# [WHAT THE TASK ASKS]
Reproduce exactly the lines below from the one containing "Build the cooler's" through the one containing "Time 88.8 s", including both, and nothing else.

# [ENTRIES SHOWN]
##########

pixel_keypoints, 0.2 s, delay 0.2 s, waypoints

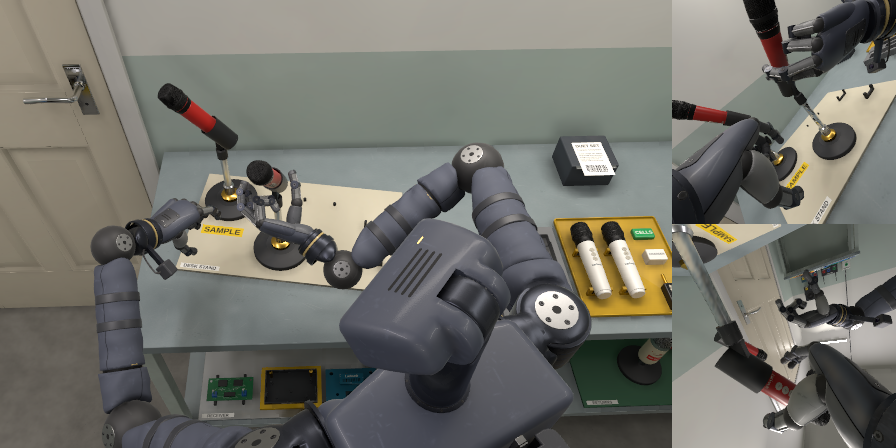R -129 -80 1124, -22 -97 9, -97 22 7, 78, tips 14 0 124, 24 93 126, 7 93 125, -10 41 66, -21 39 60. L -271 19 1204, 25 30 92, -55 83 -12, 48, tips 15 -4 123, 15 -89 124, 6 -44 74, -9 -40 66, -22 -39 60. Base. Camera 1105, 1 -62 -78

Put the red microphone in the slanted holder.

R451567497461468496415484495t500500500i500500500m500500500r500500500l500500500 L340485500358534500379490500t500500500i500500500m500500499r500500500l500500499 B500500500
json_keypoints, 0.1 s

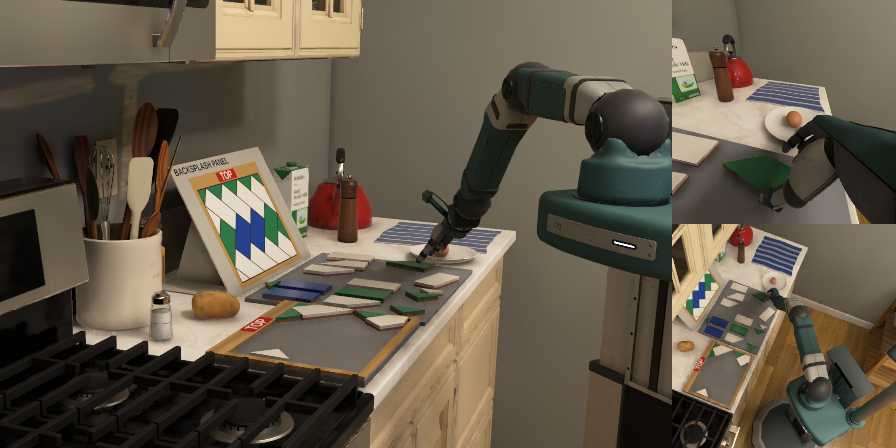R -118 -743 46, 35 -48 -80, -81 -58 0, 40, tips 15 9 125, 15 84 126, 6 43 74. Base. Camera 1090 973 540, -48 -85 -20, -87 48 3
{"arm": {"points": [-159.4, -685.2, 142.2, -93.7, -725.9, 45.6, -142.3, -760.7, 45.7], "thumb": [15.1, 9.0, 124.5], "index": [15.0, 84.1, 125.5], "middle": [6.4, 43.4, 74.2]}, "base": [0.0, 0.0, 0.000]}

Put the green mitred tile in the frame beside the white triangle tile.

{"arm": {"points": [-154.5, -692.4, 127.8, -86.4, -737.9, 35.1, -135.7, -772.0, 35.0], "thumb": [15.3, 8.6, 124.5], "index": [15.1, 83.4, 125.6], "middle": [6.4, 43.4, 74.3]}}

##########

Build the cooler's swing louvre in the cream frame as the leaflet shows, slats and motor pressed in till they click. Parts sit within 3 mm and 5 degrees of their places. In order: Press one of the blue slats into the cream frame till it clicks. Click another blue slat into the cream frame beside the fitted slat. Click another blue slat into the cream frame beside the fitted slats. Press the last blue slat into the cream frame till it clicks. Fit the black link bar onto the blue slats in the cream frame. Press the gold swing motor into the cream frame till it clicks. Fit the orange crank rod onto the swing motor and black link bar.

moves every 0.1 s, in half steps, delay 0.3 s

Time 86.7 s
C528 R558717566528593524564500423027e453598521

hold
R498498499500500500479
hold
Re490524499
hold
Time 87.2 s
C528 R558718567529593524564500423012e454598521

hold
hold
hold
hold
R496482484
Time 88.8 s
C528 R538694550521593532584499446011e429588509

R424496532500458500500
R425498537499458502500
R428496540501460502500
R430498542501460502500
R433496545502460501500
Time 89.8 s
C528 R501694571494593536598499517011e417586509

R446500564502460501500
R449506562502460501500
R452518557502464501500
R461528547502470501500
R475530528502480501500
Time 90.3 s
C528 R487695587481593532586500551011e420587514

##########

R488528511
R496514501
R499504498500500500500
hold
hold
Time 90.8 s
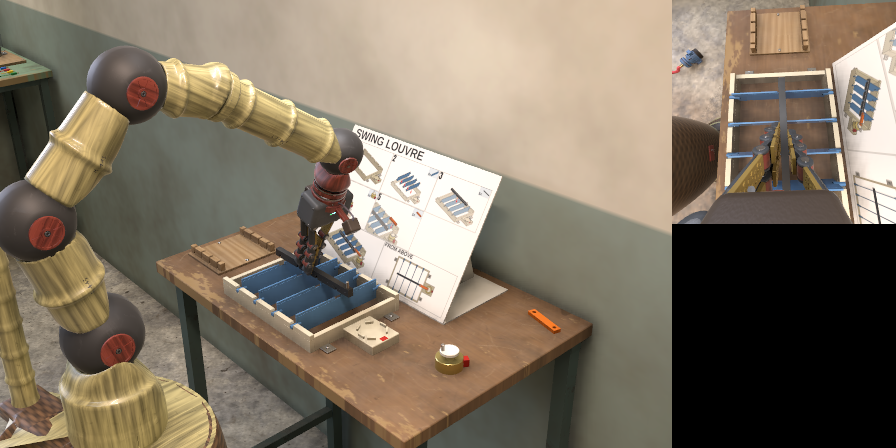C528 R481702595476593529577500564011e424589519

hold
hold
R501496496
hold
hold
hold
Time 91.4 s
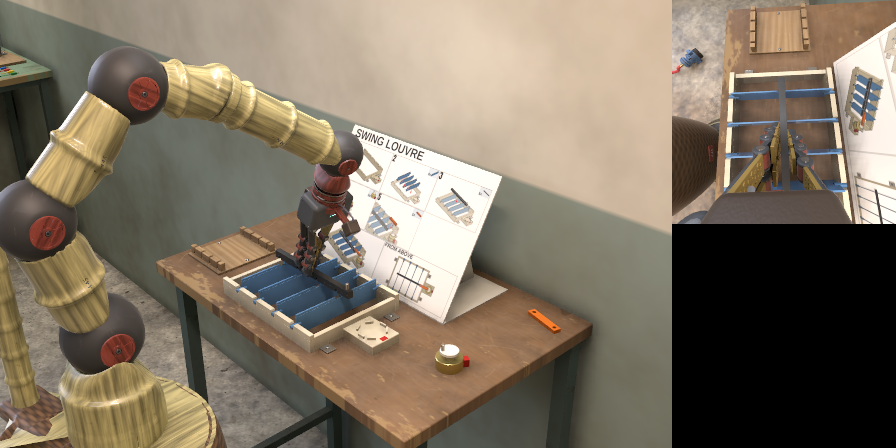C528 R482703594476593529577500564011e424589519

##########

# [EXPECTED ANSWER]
Build the cooler's swing louvre in the cream frame as the leaflet shows, slats and motor pressed in till they click. Parts sit within 3 mm and 5 degrees of their places. In order: Press one of the blue slats into the cream frame till it clicks. Click another blue slat into the cream frame beside the fitted slat. Click another blue slat into the cream frame beside the fitted slats. Press the last blue slat into the cream frame till it clicks. Fit the black link bar onto the blue slats in the cream frame. Press the gold swing motor into the cream frame till it clicks. Fit the orange crank rod onto the swing motor and black link bar.

moves every 0.1 s, in half steps, delay 0.3 s

Time 86.7 s
C528 R558717566528593524564500423027e453598521

hold
R498498499500500500479
hold
Re490524499
hold
Time 87.2 s
C528 R558718567529593524564500423012e454598521

hold
hold
hold
hold
R496482484
Time 88.8 s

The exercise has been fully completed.